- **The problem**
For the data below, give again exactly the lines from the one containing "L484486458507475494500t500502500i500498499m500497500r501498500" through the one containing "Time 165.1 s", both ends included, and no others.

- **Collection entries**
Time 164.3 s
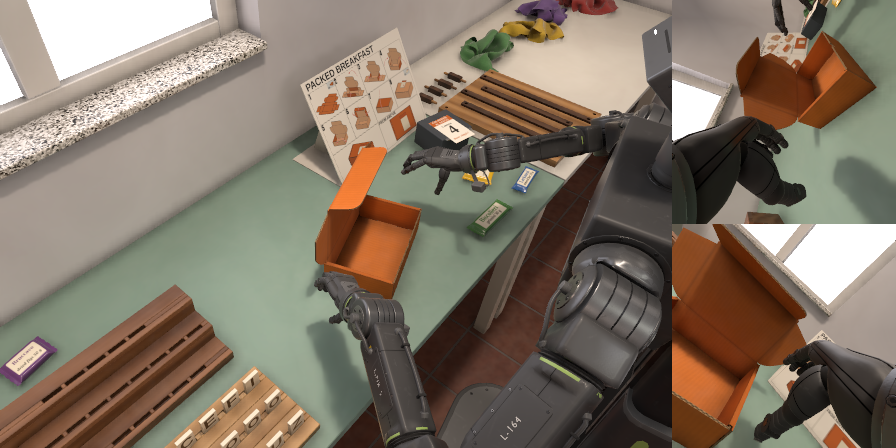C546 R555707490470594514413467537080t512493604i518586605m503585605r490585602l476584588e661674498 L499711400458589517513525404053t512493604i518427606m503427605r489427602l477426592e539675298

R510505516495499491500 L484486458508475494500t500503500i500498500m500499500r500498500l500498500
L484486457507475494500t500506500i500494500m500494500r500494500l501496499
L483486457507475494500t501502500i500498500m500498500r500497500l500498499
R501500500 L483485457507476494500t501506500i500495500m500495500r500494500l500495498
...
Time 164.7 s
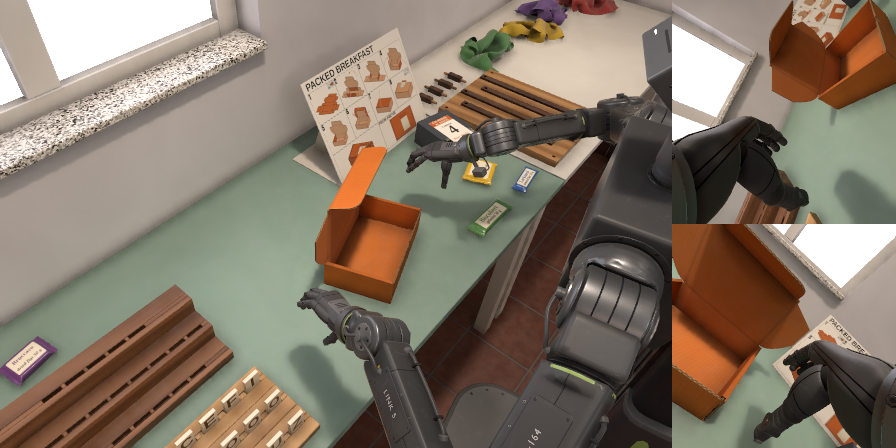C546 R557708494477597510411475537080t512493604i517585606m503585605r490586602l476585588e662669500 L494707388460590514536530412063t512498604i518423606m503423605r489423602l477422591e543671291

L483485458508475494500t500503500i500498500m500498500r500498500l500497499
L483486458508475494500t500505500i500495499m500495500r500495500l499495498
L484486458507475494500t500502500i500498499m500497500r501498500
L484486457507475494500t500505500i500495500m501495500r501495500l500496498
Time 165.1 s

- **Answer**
L484486458507475494500t500502500i500498499m500497500r501498500
L484486457507475494500t500505500i500495500m501495500r501495500l500496498
Time 165.1 s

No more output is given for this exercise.